Before going any further, I should note that the examination and analysis here will be
from a philosophical perspective as my training and experience is in philosophy. It is not
at all uncommon for sociologists and philosophers to arrive at the same point, but the
destination is reached by taking very different paths. Most philosophers only rarely use,
and almost never gather, empirical data. In fact, those working in ethics often emphatically
claim that philosophy is concerned with what ought to be the case, not with what is the
case. From a sociological perspective, this might be dismissed as armchair theorizing, just
as the philosopher might dismiss a description of the methodology and results of a study
as a sort of dustbowl empiricism. My own view is that theory without fact is no better than
fact without theory and that the kind of disciplinary boundary-setting that would beg to
differ functions to the detriment of all. So, although grounded in theoretically oriented
philosophy of sport, I try at least to acknowledge throughout this paper some of the fine
work from empirically oriented sociology of sport bearing on the issue of sex integration.
Are women capable of competing against men?
1. No, so there’s no point in talking about it.
According to proponents of this view, men are biologically bigger, stronger and faster than
women. The average adult male is taller (by 5 inches) than the average adult female, with a
greater percentage of muscle (40% vs. 23%) and lesser percentage of fat (15% vs. 25%), all of
which works towards performance advantage in the major sports (Messner 2007). Because
these physical traits are necessary for sporting success, women are never going to be able to
compete with men in any meaningful way. In track and field, for instance, the best female
performances are more than 10 percent behind those of the best males (Tucker 2010a), and
‘the very best female performance in the history of sport does not even make the top 500
male performances each year’ (Tucker 2010b). An advocate of this position might go on to
offer specific examples of women who have attempted to compete against men and failed.

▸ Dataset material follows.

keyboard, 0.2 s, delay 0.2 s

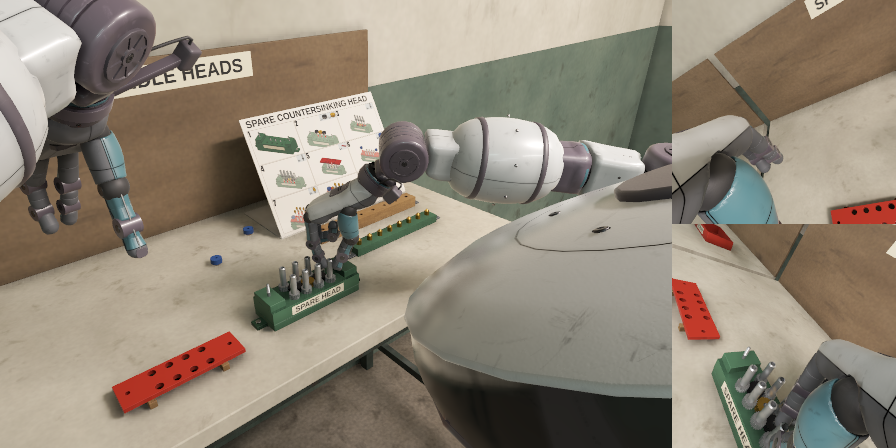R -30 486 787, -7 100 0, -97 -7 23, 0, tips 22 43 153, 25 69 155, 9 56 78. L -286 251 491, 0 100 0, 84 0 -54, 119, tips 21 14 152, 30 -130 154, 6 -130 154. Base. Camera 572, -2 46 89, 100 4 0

In football, Mo Isom tried out as a kicker at Louisiana State University, but did not make
the team – not because she couldn’t kick, but because she couldn’t tackle. In basketball, Ann
Meyers (Drysdale) signed with the Indiana Pacers team in 1980, did three-day tryouts, but
was not chosen for final team. Even in golf, a decidedly less aggressive sport, both Annika
Sorenstam and Michelle Wie, given sponsor’s exemptions into PGA tournaments, failed
to make the cut. Women are obviously incapable of competing with men, the argument
concludes, so we do nothing more than waste time by discussing it.
While this argument may be initially compelling, I don’t think it’s true. It is, instead, a
false generalization that can be believed only by a choosing one’s evidence very selectively.
Sport in Society
1127
Of course, there are women who have tried unsuccessfully to compete against men, but there
are also (as we will see) women who have had a different outcome. The fact that some women
have successfully defeated men is unlikely to convince a proponent of this argument that
all women will do so. By the same token, we should refuse to accept the fact some women
have failed as demonstrating that all women will share that outcome.
2. No, but they should make the attempt anyway.
While most women are currently unable to compete against men, given time perhaps women
will be able to compete. So, for example, while Mo Isom couldn’t win a placekicker slot at
LSU, Katie Hnida made the team at the University of New Mexico and has the distinction
of being the first woman to score in a Division I-A football game. Holley Mangold, who
played on the offensive line on her high school football team, and was the first female nonkicker in Ohio Division III, didn’t go on to play in college, but instead became a member of
the United States Olympic weightlifting team. And while the rumours that Brittney Griner,
the first NCAA basketball player ever to score 2000 points and block 500 shots, would get a
tryout in the NBA never led to anything, the prevalence of the rumours and the seriousness
with which people discussed them show that many took a woman playing professional
basketball against men someday to be a live possibility.
Even if we assume that the day when all women can compete against men is still far in
the future, we might still want to encourage some women to make the attempt now. In that
way, the few women who can compete may serve as role models, sending the message that
women are equal to men and should be allowed to try anything they like. If no women are
allowed to complete, it sends a far different message. Philosopher Jane English wrote one
of the first serious examinations of mixed competition, ‘Sex Equality in Sports’ (1978). In
it, she points out that: ‘The very need for a protected competition class suggests inferiority.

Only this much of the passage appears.